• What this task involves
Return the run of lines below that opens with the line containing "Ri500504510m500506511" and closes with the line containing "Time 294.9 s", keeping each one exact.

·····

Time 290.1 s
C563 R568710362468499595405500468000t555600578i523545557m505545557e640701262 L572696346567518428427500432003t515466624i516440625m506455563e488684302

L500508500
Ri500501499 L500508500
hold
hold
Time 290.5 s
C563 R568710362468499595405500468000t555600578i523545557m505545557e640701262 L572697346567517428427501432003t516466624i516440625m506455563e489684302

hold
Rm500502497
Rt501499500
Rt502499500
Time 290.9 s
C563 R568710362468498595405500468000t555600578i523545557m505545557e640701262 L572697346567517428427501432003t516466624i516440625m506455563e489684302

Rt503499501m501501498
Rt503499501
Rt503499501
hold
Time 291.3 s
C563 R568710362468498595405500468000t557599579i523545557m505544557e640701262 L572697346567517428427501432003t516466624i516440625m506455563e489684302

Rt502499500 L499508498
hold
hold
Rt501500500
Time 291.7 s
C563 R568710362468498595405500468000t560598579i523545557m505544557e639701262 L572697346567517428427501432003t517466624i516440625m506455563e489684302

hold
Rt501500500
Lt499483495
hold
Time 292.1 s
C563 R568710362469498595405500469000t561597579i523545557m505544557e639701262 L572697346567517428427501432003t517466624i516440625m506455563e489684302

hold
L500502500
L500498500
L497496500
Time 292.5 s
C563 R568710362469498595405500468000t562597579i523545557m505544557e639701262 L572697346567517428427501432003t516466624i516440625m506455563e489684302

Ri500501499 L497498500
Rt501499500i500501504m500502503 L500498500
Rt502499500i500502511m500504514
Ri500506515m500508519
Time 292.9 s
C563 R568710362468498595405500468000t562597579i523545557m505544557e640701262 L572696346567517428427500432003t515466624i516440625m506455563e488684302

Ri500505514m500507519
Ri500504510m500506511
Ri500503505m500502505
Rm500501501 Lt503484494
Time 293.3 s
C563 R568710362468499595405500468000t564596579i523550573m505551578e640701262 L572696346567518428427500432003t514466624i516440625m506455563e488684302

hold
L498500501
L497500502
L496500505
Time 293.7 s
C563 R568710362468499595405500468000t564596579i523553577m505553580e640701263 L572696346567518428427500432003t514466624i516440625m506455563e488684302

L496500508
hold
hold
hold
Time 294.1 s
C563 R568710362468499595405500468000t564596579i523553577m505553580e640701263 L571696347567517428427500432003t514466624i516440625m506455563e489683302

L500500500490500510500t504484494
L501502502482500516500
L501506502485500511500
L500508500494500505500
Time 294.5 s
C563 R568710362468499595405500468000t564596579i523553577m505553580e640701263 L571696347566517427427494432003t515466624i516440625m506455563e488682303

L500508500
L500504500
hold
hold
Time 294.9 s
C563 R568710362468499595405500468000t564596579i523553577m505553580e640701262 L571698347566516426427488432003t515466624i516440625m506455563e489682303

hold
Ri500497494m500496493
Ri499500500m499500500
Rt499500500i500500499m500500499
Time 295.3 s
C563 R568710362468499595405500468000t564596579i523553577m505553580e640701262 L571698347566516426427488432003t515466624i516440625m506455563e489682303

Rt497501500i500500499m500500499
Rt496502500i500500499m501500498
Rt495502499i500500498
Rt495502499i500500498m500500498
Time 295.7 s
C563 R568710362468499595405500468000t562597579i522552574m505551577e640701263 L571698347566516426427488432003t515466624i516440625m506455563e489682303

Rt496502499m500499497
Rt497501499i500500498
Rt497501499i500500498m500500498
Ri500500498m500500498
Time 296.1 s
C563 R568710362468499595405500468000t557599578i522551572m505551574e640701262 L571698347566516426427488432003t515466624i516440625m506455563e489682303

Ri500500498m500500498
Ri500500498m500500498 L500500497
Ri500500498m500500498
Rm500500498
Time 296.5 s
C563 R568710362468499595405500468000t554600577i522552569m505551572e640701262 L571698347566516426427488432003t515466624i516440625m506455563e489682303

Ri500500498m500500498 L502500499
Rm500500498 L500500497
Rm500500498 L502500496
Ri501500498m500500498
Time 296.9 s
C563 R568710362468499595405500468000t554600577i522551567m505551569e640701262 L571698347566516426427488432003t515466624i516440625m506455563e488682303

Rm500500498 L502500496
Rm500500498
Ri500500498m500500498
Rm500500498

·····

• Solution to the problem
Ri500504510m500506511
Ri500503505m500502505
Rm500501501 Lt503484494
Time 293.3 s
C563 R568710362468499595405500468000t564596579i523550573m505551578e640701262 L572696346567518428427500432003t514466624i516440625m506455563e488684302

hold
L498500501
L497500502
L496500505
Time 293.7 s
C563 R568710362468499595405500468000t564596579i523553577m505553580e640701263 L572696346567518428427500432003t514466624i516440625m506455563e488684302

L496500508
hold
hold
hold
Time 294.1 s
C563 R568710362468499595405500468000t564596579i523553577m505553580e640701263 L571696347567517428427500432003t514466624i516440625m506455563e489683302

L500500500490500510500t504484494
L501502502482500516500
L501506502485500511500
L500508500494500505500
Time 294.5 s
C563 R568710362468499595405500468000t564596579i523553577m505553580e640701263 L571696347566517427427494432003t515466624i516440625m506455563e488682303

L500508500
L500504500
hold
hold
Time 294.9 s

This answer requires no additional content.